I didn't read all of your considerations, but it looks like the goal to reach is 999 for #5 (which is easily shown maximal as 1000 doesn't fit). Nervetheless, with rather sensible backward induction, one come only to 997. This is because one can not, (a priori) share a coin between 2 pirates or more. Or else, the solution will obviously be 1000 minus 3*epsilon, with epsilon fixed to be the minimal size for which a part of a coin is still valuable.
 
In fact, the correct answer lies between 1000 and 999, being very close to 1000.
 
As soon as i'll reveal my point, you'll immediately see a solution, so stop reading here if you want to figure out by yourself. Knowing the answer which is 999+ is actually quite good a hint. Or maybe you can keep on reading, i'll try to act like socrates and make the reader discover by himself.
 
There are coins right ? Many of them ! What do you do with coins ? You toss them ! That is you can introduce randomness. Still don't get it ? You can, as an illustration, suggest to give P1 1 coin with probability 1/2, which is tantamount to give him 0.5 coin ! (if he is risk neutral, or a little less if not, but still positive).
 
To finish the problem properly, on has to be sure that a lower bound exists for the minimum non zero value one can pledge. If it is arbirarily small, things get confused and one can not apply what has been used so far without randomness in a straightaway manner.
 
A pirate can not toss infinitely many coins which is clear given his life expectancy is finite and the speed of his moves is bounded by, say the speed of light Grin. Thus, the minimal probability he can obtain is 1/2^N, where N is the maximal number of coins he can toss. Let not assume all pirate are the same for the sake of useless complexity.
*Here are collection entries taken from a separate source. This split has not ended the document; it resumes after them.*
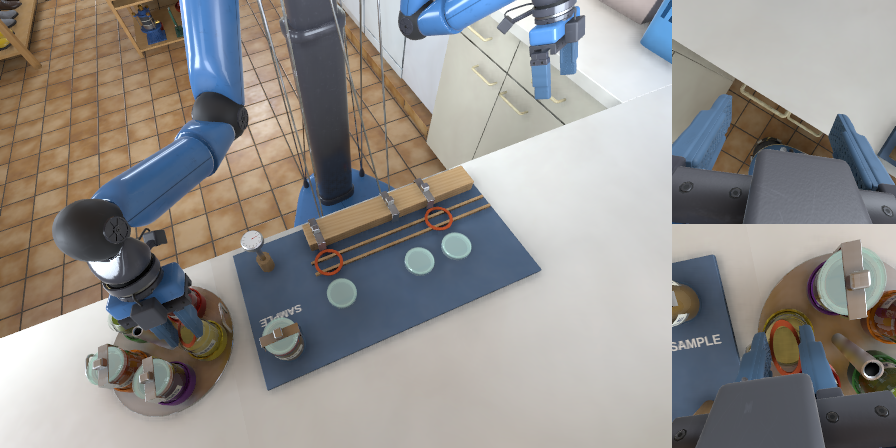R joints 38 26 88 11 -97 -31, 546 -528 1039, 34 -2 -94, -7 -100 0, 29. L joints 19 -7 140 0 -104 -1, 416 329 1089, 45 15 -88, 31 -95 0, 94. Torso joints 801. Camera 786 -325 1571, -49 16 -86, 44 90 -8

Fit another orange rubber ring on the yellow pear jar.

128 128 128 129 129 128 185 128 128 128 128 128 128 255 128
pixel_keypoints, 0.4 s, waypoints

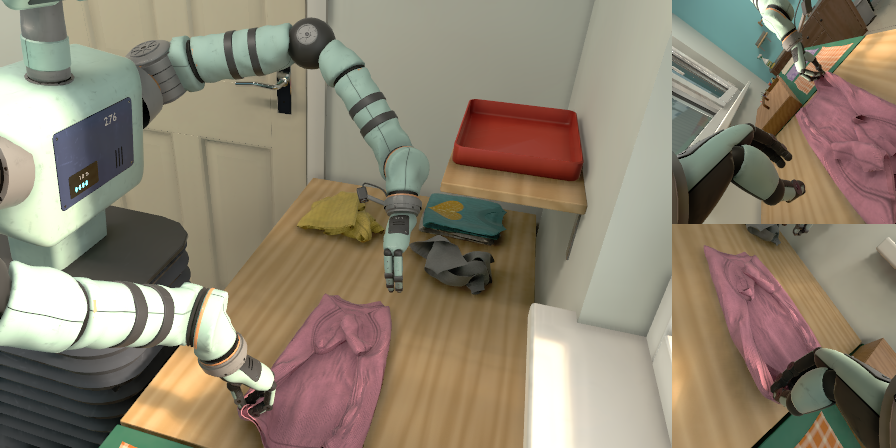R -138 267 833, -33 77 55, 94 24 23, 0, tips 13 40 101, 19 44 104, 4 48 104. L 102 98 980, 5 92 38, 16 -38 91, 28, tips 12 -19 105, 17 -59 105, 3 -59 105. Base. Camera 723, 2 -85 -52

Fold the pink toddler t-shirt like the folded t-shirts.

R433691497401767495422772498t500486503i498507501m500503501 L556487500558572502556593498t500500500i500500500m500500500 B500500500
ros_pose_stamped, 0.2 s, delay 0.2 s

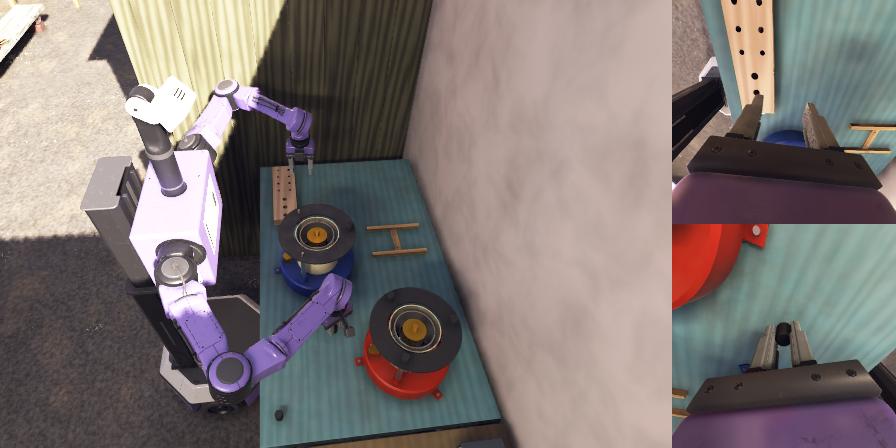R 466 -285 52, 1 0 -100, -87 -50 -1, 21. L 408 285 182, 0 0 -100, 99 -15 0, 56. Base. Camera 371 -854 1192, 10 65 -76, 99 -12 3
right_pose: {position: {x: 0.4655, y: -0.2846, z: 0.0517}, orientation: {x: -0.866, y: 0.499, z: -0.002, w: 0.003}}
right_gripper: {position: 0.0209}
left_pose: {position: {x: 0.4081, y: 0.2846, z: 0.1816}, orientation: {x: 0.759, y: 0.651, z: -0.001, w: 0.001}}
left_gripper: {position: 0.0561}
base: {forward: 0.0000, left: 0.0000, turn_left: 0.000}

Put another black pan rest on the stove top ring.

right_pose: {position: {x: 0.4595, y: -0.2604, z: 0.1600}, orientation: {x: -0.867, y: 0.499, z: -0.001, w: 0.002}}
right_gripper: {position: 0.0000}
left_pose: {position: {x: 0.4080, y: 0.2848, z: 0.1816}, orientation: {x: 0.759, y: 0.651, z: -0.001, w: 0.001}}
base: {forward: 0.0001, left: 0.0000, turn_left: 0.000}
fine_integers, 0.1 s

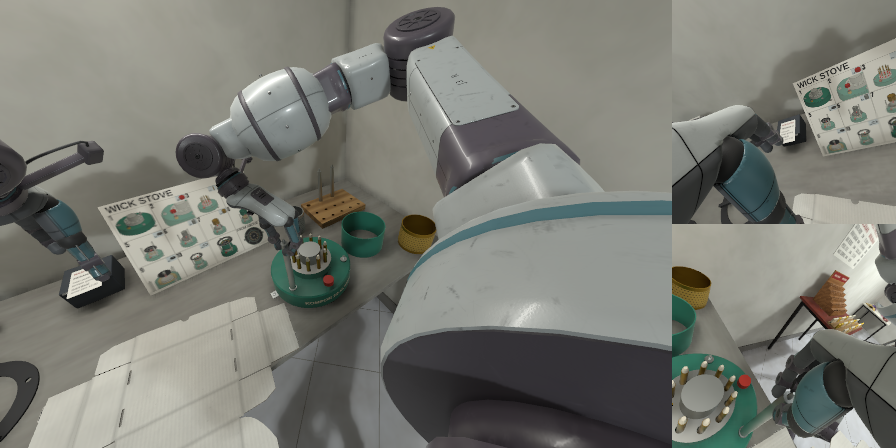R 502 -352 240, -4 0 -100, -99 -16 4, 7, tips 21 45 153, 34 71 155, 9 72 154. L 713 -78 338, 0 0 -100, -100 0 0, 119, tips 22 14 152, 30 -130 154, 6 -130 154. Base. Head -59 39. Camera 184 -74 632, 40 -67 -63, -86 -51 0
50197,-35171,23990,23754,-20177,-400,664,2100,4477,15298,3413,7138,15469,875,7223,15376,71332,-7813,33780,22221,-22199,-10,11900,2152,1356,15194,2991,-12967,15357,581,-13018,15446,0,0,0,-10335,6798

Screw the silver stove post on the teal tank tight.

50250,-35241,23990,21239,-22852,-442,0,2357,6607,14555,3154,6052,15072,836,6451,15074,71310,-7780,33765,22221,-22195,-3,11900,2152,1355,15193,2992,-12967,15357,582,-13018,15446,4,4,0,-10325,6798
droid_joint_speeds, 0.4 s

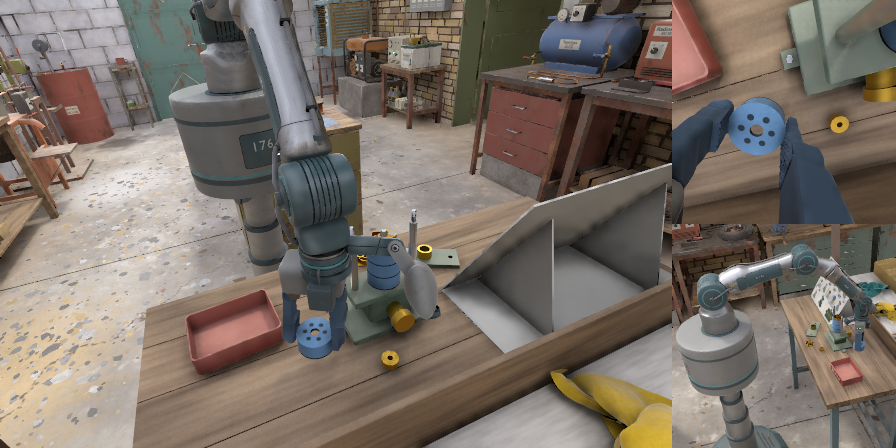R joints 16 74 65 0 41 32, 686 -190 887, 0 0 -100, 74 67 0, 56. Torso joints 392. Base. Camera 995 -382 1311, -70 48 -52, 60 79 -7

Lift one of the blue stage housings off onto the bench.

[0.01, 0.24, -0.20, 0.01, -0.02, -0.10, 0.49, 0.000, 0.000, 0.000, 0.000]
We denote by epsilon1, epsilon2, epsilon3, epsilon4, epsilon5 the minimum probability they can draw.
 
Things work the same by backward induction, it's has been shown that in the situation there are 3 pirates left, 3 can grab all the money, yielding :
(0,0,1000)
 
Knowing that, 4 needing 2 favorable votes will give strictly more to 1 and 2 :
(epsilon4, epsilon4, 0, 1000 - 2*epsilon4)
 
[He does only 1 tossing for 1 and 2, so as to respect his drawing possibilities]
 
Now, #5 has to get 2 favorable votes. He chooses to give more (strictly) to those who would be dispriviledged by #4's proposal, that is 1 and 2.
 
One solution is :
(epsilon5, epsilon5, 0, 0, 1000-2*epsilon5) if epsilon5 > epsilon4
 
and
 
(n*epsilon5, 0, epsilon5, 1000-(n+1)*epsilon5) if
epsilon4 > epsilon5 and n := inf { t : t*epsilon5 > epsilon4 }
 
Note that if epsilon5 = epsilon4, a solution is provided by (0, 2*eps, eps, 0, 1000 - 3*eps).
 
In anycase, only epsilon4 and epsilon5 are relevant and well, if epsilon is very small, I virtually reach 1000 !
 
Can anyone be of better advice to #5 ?
Thank you for your reading.
 
P.S.: I am sorry if this solution was found before. But i feel quite proud of it and in need to communicate it !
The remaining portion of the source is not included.